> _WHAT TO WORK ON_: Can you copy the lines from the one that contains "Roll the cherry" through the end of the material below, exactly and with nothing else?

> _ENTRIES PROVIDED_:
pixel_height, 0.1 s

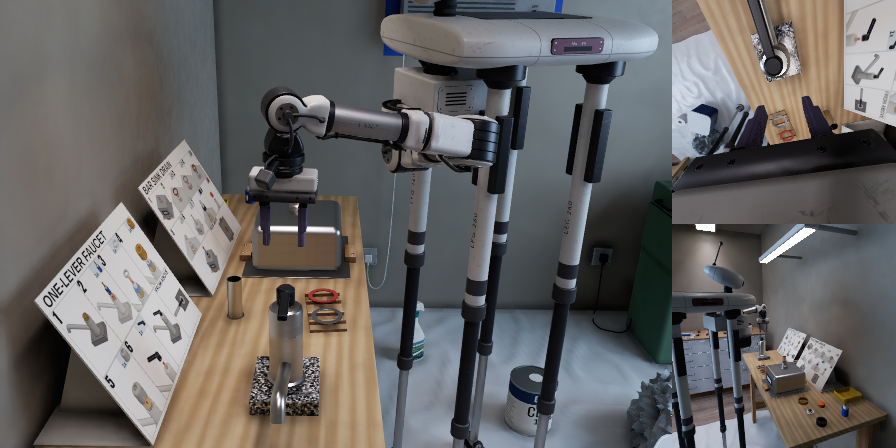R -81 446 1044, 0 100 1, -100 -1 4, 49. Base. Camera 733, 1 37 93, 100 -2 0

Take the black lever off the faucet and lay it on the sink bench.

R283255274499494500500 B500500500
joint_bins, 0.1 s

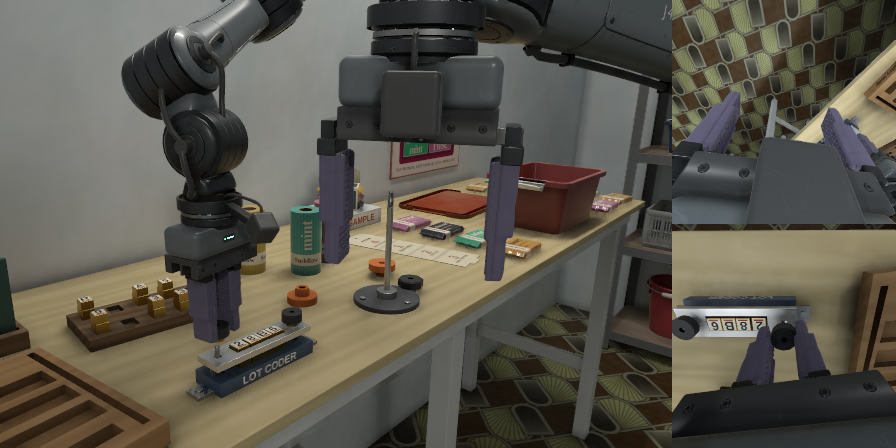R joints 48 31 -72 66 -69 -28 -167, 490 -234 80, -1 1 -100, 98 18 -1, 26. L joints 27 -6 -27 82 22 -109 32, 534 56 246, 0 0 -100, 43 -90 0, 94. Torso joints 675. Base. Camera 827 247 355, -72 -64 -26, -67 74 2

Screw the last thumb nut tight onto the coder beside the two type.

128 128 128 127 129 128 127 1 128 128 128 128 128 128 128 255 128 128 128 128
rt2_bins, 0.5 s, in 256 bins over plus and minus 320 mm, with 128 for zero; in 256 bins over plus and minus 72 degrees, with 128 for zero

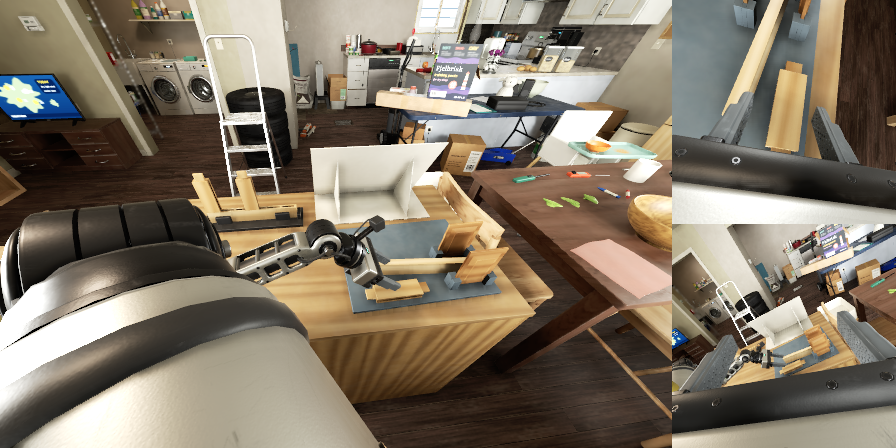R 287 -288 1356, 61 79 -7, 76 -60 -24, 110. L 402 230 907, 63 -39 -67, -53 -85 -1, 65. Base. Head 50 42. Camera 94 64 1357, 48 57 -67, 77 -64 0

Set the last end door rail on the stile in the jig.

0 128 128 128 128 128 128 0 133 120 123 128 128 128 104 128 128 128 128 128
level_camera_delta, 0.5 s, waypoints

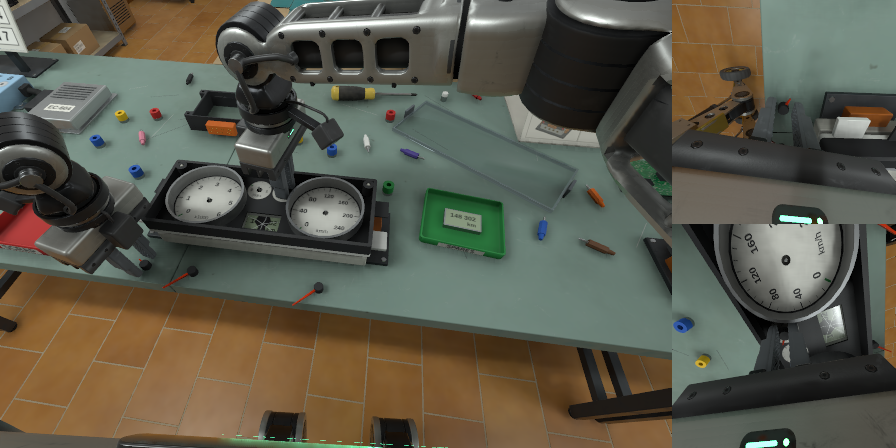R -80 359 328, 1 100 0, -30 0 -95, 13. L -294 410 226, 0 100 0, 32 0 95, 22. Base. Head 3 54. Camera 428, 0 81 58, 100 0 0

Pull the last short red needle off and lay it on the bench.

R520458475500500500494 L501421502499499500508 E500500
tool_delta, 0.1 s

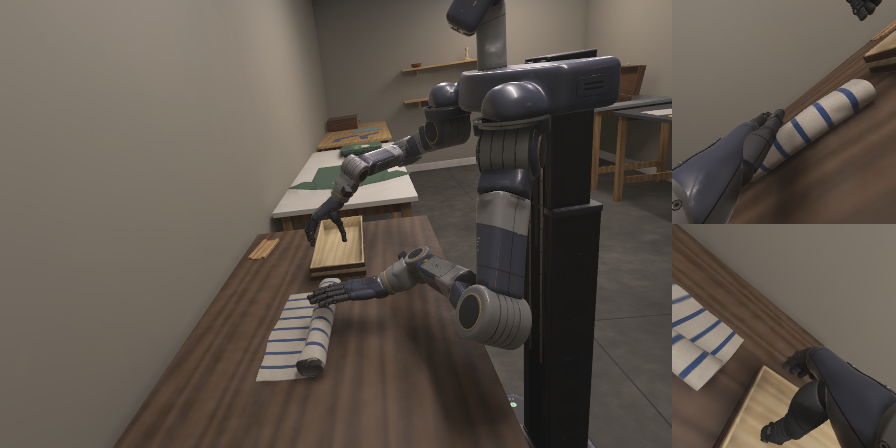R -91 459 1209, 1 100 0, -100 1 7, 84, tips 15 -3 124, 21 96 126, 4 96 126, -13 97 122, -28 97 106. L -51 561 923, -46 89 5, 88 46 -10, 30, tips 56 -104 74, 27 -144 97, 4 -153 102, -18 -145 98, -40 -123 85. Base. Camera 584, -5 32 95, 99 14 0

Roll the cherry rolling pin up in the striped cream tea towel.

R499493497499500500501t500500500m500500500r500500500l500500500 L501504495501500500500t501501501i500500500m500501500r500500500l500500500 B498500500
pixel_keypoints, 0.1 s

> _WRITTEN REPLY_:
Roll the cherry rolling pin up in the striped cream tea towel.

R499493497499500500501t500500500m500500500r500500500l500500500 L501504495501500500500t501501501i500500500m500501500r500500500l500500500 B498500500
pixel_keypoints, 0.1 s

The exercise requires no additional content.